Impressions from South Africa
I found South Africa to be a strange place: caught between a painful past and an awkward present, and not knowing what to do with itself, kind of like the Deep South. My memories of Cape Town are multi-layered: on one layer, thrilling, because of the sheer beauty and randomness of the city, and on another, unsettling, because of the segregation that was everywhere I turned. Black artists living in South Africa under Apartheid faced endless hurdles. But they somehow managed to thrive through underground and alternative art studios and print workshops.

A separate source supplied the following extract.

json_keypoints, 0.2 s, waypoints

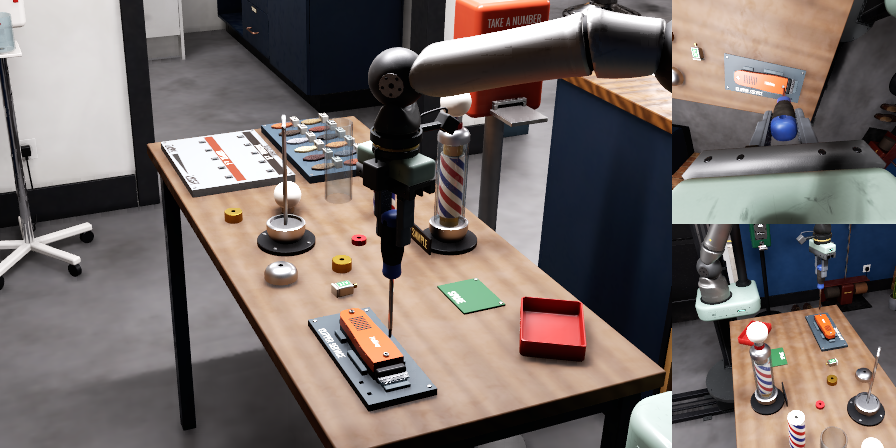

In two weeks, the exhibit “Impressions from South Africa” will open at New York’s Museum of Modern Art. The show is a collection of over 100 posters, wall stencils, and books that display the huge range of printmaking done by artists during and after Apartheid. These prints, products of periods of repression and upheaval, reflect both the personal and political longings of the diverse printmakers. And they also reflect the New South Africa, still unsure of what it wants to be.
Photo via MoMA

Love the way you compare South Africa to the deep south. What an interesting, and accurate, analogy. I had the same thoughts recently when I wandered a gorgeous plantation in South Carolina where my sister is getting married this fall. It was breathtakingly beautiful, in all its crumbling glory, yet reminders of what it once represented were omnipresent.
constant nomad
March 8, 2011 at 8:23 am
Thank you for keeping us amazed through every adventure you post
Bonne route, et merci encore !
nauzikaa
March 11, 2011 at 3:01 am
I’m off to New York shortly, thanks for the pointer to the Impressions from South Africa exhibition.
While in Cape Town I found the District Six museum captivating – maybe the best museum I’ve ever experienced.